用事も終わったので、ヴィーシュさんの店を出る事にした。新しい装備が出来るのが楽しみだ。
◇
おっあいつは・・・。宿屋に戻る途中でエル雄を見つけた。
早速血濡れの魔女について問いただしてみる。何百年と生きるエルフなら生き証人位は居るだろうと思ったからだ。

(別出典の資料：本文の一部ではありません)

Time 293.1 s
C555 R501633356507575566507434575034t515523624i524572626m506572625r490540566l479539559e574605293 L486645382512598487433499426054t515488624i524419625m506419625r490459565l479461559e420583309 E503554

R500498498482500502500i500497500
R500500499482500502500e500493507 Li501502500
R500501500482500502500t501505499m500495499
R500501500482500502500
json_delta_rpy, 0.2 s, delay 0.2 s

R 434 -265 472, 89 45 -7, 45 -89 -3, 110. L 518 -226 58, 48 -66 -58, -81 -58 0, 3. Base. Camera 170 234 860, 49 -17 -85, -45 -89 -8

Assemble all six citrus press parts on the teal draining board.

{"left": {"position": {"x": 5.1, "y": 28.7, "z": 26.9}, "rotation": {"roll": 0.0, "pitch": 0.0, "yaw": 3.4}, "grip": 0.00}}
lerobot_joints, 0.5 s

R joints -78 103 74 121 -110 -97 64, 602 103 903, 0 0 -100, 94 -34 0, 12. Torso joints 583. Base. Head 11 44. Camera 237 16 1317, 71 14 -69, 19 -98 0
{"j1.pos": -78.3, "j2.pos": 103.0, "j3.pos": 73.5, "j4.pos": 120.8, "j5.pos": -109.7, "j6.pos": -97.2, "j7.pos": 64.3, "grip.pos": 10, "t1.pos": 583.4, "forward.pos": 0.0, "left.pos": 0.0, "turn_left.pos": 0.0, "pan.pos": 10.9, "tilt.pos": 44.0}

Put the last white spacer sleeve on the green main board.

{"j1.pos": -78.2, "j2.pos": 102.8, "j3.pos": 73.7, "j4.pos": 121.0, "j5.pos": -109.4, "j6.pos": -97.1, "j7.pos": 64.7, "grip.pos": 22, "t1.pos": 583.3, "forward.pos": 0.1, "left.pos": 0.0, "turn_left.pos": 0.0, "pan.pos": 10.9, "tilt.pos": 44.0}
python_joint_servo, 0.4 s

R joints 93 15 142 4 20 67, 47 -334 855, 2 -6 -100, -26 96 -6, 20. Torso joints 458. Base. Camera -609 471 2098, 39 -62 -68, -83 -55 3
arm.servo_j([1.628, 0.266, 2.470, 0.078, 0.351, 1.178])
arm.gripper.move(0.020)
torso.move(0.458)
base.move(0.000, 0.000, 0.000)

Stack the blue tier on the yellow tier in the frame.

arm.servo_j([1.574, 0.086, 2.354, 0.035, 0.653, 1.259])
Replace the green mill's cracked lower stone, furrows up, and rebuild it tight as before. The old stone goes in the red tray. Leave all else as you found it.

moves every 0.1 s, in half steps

「血濡れの魔女?・・・ああ。噂は聞いたことがあるな。勇者の仲間で氷の魔法使いだったか。詳しくと言っても、僕はまだ50歳位だからな。当時僕はまだ生まれてもいないし。そもそも我がエルフの国と人間の国とのやり取りなんて僕が生まれた位の時期から始まった事だからな。当事者何ていないと思うぞ?」
まじかー、残念。俺の予想ではどっかで話が捻じれて伝わってると思うんだけどな?俺的にはそんな感じだと思った
「知らんよ。悪いが、もう用が無いなら行かせてもらうぞ?リリアーヌが待っているからな」
おう、悪いな引き留めて。エル雄に別れを告げて宿屋に戻ることにした。シャロに期待するか。
◇
宿屋に戻った俺はシャロにも聞いてみる事にした。
「血濡れの魔女~?あーなんか昔お父さんとお母さんに言われた気もするけど、何が怖いのか分かんなかったかな~。」
そっか~。相変わらず恐怖心がバグっている奴だった。
その後夕食のハンバーグを食べながら、のんびり過ごすことにした。アレックス君が早速ハンバーグをメニューに加えていた。まだまだ不格好な見た目だが味は悪くない。また何か他のレシピを教えて楽させてもらおう。